United States District Court, W.D. Wisconsin

September 15, 2017

AMERICAN DAIRY QUEEN CORPORATION, Plaintiff and Counter Defendant,


          WILLIAM M. CONLEY, District Judge

         This case is set for a jury trial commencing September 25, 2017, on the parties' cross-claims under the Wisconsin Fair Dealership Law (“WFDL”), Wis.Stat. § 135.01 et seq., plaintiff's claims under the Lanham Act, 15 U.S.C. §§ 1141, 1125(a)(1), and defendant's counterclaims for breach of certain licensing agreements under Iowa law. In advance of the final pretrial conference, the court issues the following opinion and order on the parties' respective motions in limine.


         I. Plaintiff's Motions in Limine[1]

         A. Motion in limine to exclude evidence relating to other Dairy Queen franchisees (dkt. #128)
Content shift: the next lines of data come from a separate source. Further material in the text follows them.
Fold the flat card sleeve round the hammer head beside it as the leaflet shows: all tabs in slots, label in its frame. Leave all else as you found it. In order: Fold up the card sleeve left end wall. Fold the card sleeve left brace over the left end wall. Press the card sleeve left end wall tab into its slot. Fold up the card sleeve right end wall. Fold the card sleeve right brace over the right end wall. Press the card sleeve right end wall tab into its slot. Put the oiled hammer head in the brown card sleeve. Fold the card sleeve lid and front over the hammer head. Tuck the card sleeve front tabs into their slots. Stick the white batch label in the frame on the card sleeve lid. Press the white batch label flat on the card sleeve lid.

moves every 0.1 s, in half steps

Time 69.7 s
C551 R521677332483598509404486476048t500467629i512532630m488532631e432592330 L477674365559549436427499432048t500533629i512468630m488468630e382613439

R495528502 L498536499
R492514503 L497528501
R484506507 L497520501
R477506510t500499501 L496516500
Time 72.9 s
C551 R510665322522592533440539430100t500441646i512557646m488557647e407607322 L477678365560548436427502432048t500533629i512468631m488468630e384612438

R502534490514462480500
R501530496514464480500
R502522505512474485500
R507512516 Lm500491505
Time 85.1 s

         In its first motion in limine, plaintiff seeks to exclude evidence of non-compliance with its brand standards by approximately 40 other Dairy Queen Stores under Fed.R.Evid. 401, 402 and 403. Specifically, ADQ predicts that Universal will likely attempt to introduce: (1) expert witness testimony by Elizabeth Feagles of 30 stores that she visited in Iowa, Minnesota and Wisconsin that offered off-brand products and menu items; (2) photos taken by Universal's counsel of five other franchisees' non-compliant menu items; (3) testimony from other franchisees about their off-brand offerings; and (4) similar testimony from operational employees who provide support services yet to other franchisees. (Pl.'s Mot. (dkt. #128) 5.)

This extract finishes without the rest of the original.